Talvez devido a esta adorável "sinceridade", houve uma senhora que desmaiou de medo.

Quinta-feira, Novembro 05, 2009

AMO A LIBERDADE DOS PÁSSAROS

Segunda-feira, Novembro 02, 2009

Zenith no Zénith

Este é o navio Zenith, no Cais da Rocha, no zénite da tarde.

Quinta-feira, Outubro 29, 2009

Sinceridade não é sinónimo de rudeza

As pessoas brutas, quando são sinceras, são brutas.
As pessoas delicadas, quando são sinceras, são delicadas.


Parem de dizer que uma pessoa é pouco sincera porque é querida e de elogiar as pessoas brutas chamando-lhes sinceras. A sinceridade não é sinónimo de rudeza. Nem é necessariamente uma qualidade.

Domingo, Outubro 25, 2009

The Light of Peace

Ainda nem entendi bem o que é isto, mas gosto.
Todas as pinturas com este título são do mesmo sítio (um certo farol) e são da autoria de Thomas Kinkade.

Quinta-feira, Outubro 22, 2009

A casa maravilhosa

Após tanta insistência (ironia, percebem?), vou então contar a história da casa maravilhosa.

A casa maravilhosa

Era uma casa maravilhosa. Por fora, parecia que ia cair, de tão velha.
Antes de nós lá chegarmos, tínhamos de atravessar um lodaçal muito grande e ficávamos com os sapatos cheios de terra e de lama.
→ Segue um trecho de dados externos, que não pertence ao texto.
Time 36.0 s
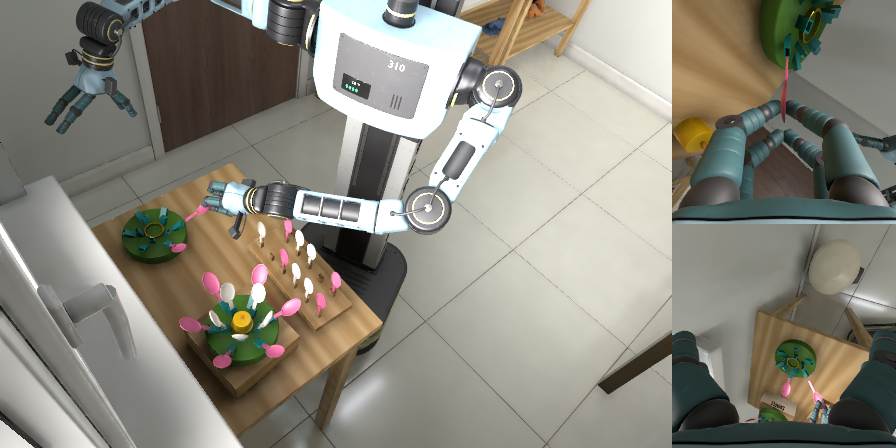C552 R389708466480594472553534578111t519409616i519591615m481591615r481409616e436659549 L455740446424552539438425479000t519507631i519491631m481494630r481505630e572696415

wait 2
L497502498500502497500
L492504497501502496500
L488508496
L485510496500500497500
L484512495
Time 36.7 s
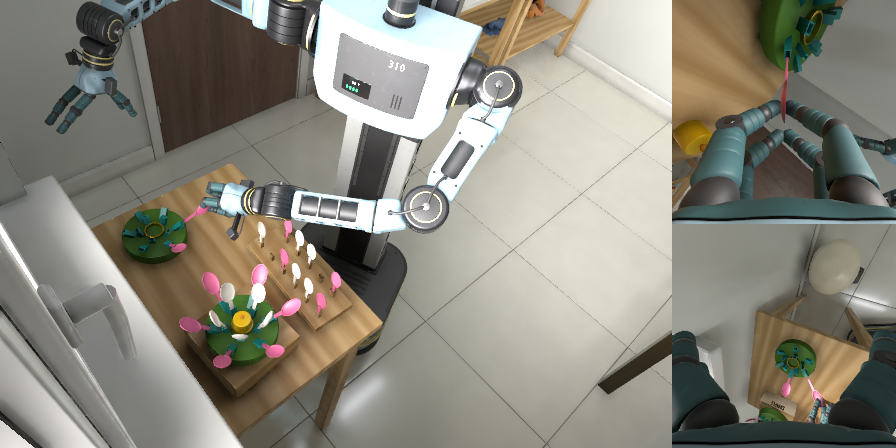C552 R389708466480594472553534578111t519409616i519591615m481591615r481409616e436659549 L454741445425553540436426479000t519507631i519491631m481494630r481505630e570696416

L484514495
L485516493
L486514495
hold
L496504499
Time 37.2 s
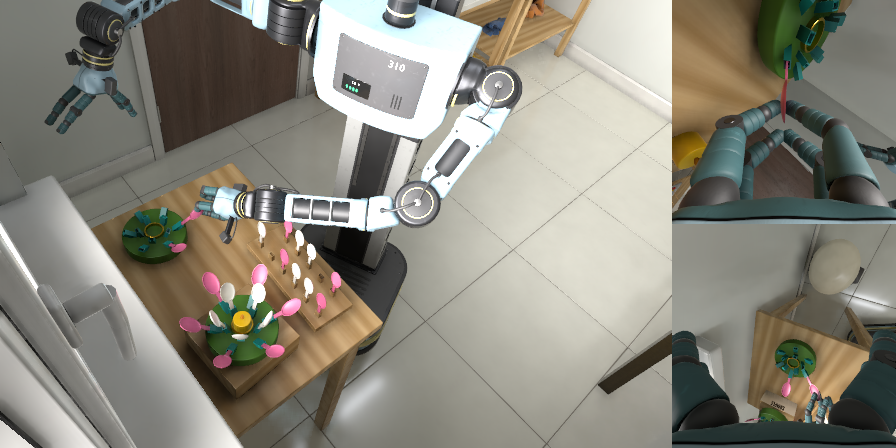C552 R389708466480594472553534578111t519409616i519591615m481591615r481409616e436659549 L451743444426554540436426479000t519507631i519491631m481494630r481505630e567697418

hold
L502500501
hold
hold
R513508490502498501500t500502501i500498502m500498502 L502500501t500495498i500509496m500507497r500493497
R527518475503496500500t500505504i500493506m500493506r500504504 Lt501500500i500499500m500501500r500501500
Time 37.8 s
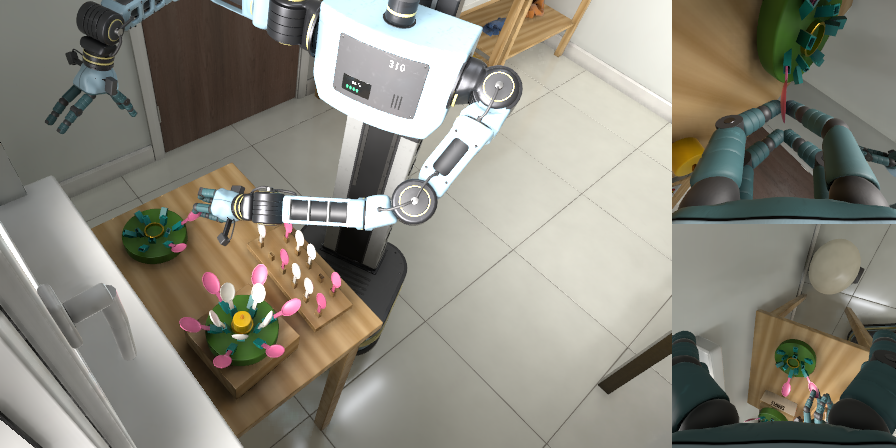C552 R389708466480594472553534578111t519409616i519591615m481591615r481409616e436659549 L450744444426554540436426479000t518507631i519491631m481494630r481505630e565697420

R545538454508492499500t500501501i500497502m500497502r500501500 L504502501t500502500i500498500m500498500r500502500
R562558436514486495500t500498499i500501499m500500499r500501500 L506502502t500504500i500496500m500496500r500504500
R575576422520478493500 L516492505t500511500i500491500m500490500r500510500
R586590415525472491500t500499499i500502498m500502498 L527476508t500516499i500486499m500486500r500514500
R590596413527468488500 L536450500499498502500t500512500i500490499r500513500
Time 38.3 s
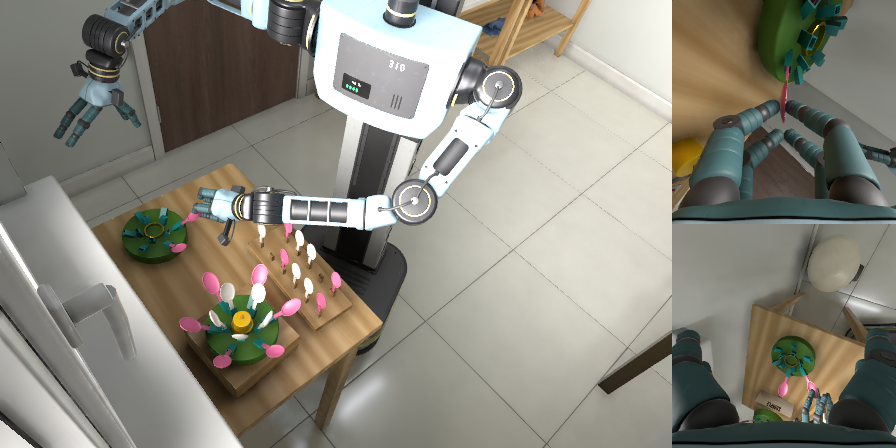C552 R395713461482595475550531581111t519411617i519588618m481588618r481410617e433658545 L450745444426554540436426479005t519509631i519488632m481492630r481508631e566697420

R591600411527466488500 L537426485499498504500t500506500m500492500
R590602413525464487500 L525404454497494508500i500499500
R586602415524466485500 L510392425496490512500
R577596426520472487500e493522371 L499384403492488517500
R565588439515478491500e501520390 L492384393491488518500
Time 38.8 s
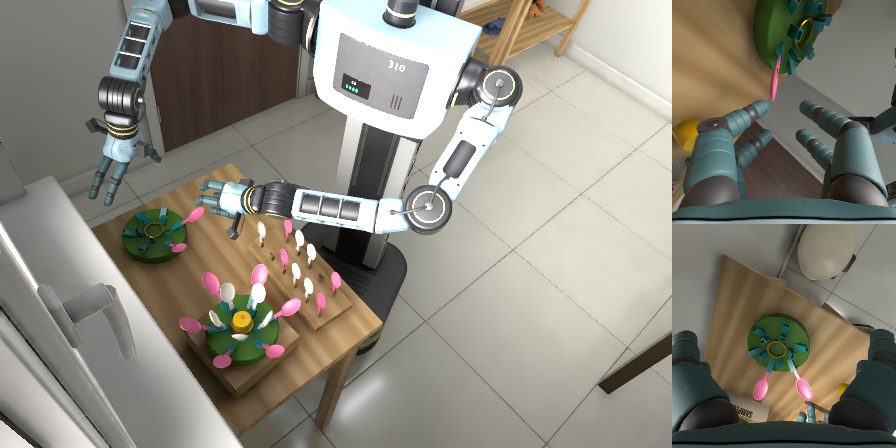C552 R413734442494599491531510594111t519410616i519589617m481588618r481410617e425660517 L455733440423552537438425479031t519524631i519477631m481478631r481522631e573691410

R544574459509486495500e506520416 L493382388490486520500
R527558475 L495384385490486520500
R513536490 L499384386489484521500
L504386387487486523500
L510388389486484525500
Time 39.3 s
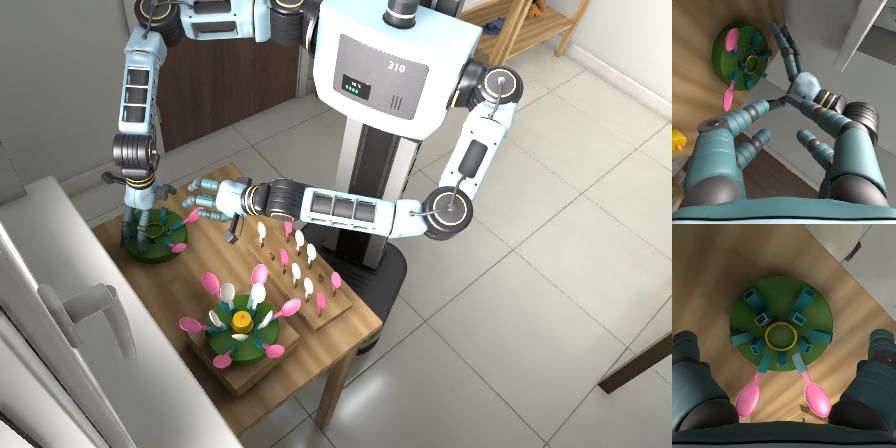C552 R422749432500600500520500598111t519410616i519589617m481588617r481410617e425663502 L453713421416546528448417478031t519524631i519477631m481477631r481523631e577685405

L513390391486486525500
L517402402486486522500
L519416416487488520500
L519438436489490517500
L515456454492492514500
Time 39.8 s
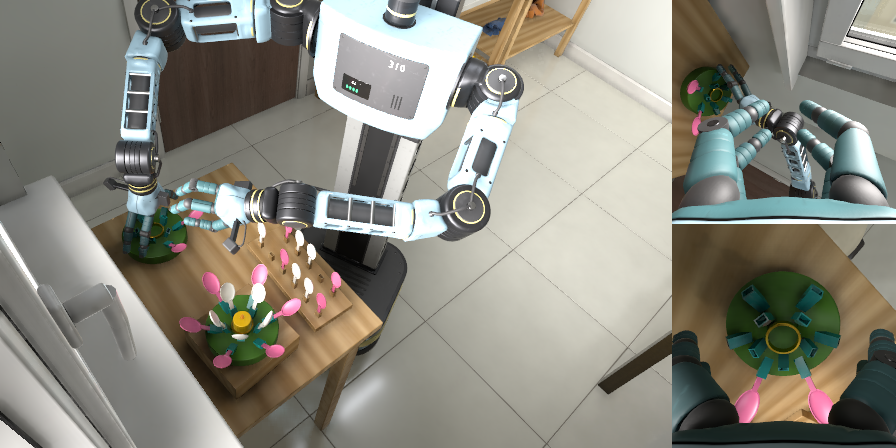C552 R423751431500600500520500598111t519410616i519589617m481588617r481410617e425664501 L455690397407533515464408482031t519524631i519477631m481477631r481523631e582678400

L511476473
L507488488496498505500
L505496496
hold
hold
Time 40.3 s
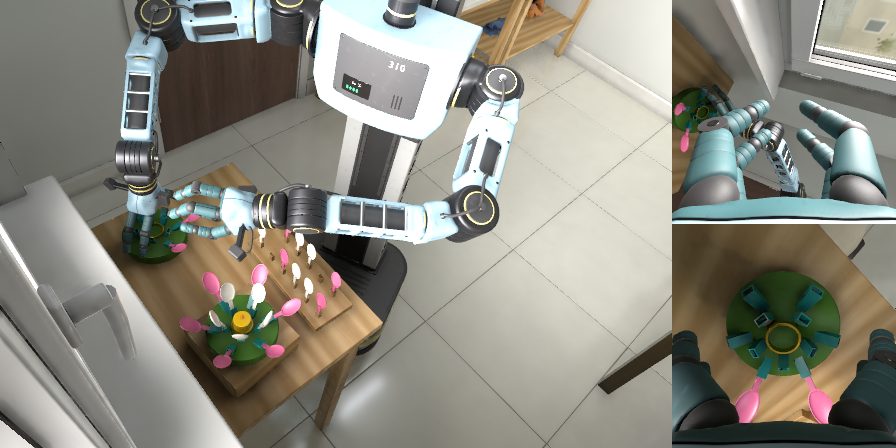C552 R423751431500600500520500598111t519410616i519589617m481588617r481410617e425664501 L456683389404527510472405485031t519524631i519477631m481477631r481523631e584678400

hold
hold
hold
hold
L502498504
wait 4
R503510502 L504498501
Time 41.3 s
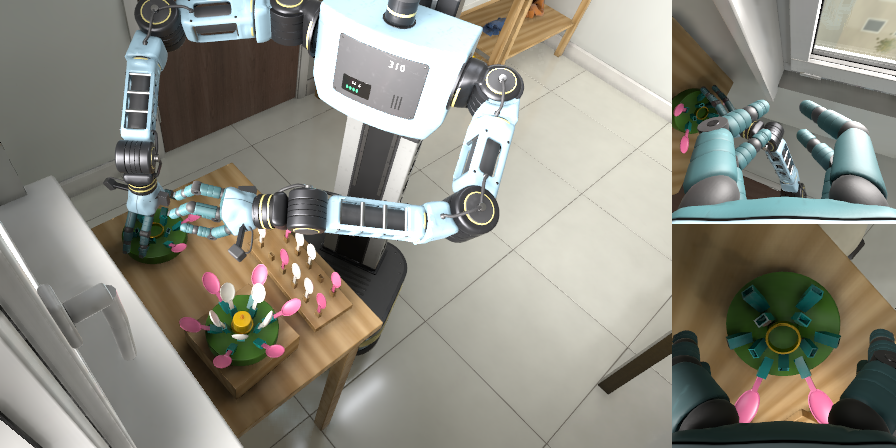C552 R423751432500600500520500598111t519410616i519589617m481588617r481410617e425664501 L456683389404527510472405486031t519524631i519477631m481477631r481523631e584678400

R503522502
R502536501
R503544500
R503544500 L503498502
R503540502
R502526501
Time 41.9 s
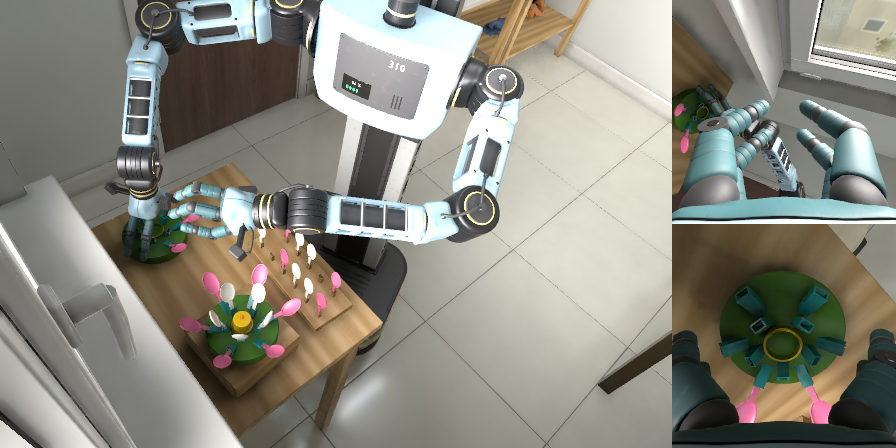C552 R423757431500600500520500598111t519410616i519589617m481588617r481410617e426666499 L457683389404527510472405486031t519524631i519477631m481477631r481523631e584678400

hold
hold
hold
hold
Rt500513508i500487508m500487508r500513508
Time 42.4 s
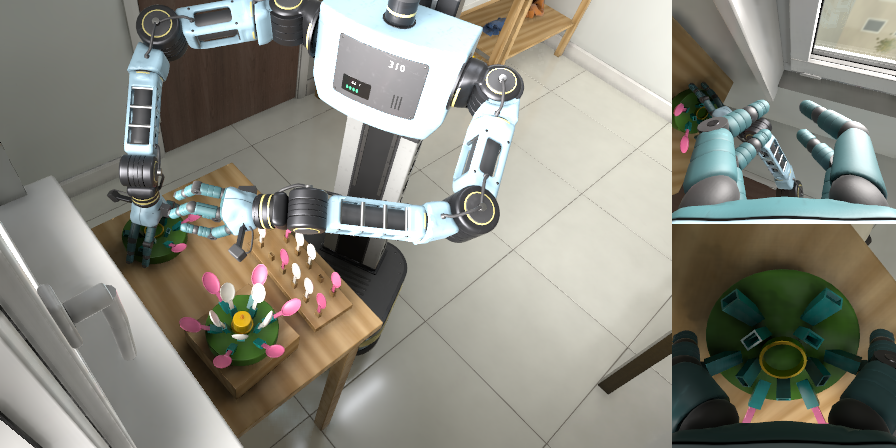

Quando entrávamos na nossa casa, tínhamos que calçar pantufas porque a vizinha de baixo já era muito velha e não aguentava o barulho dos nossos passos. Lá dentro, nós tínhamos uma inclina também africana como nós, mas é claro que a gente não podíamos nunca entrar no quarto da inclina. Mas depois, quando já estávamos lá dentro, todos de pantufas, a casa era o lugar mais maravilhoso do mundo. Éramos todos pretos, lá dentro. Mesmo a inclina. E estava quentinho...

Até que um dia... a inclina chegou a casa e atirou-se para cima da mesa, a chorar. Tinha perdido o emprego.
- Estou farta disto. Não aguento - dizia, na sua voz rouca - vou voltar para África! estou farta.
Então, a minha mãe disse:
- Se tu vais voltar para África, então nós temos de nos mudar para uma casa mais barata e mais pequena, porque, sem a tua renda, não podemos pagar esta renda.
E então assim foi. Mudámos para um pequeno apartamento. Era mais moderno, não tinha lama, não tinha a vizinha velha a reclamar por causa do barulho. Mas havia um problema.
É que a inclina tinha pago uma calção quando foi morar connosco. E quando nós nos mudámos para a casa nova, tivemos de a levar, para ela se gozar da calção que já estava paga, claro.
Como ela tinha pago uma calção por um quarto onde estava sozinha, então nós tivemos que dormir todos apinhados na sala, para ela poder gozar a calção no único quarto da casa.
- Agora adivinhe, setôra!!
- O quê?
- Adivinhe!!!
- Não sei!
- A inclina gostou tanto da casa nova, que lhe passou a raiva. Arranjou um emprego novo e ficou na mesma a viver connosco.
- Eu sempre me dei bem com vocês. Já estou habituada... E, portanto, fico aqui.
- Não é engraçado, setôra?
- Bem, engraçado...eu... pois, é muito engraçado!

N:B:: Vou colocar este texto no Terra, porque aqui pouca gente o lê.

Terça-feira, Outubro 20, 2009

Ohhhhh!

Parece que ninguém quer ouvir a minha história. Não digo. Não digo. Prontos!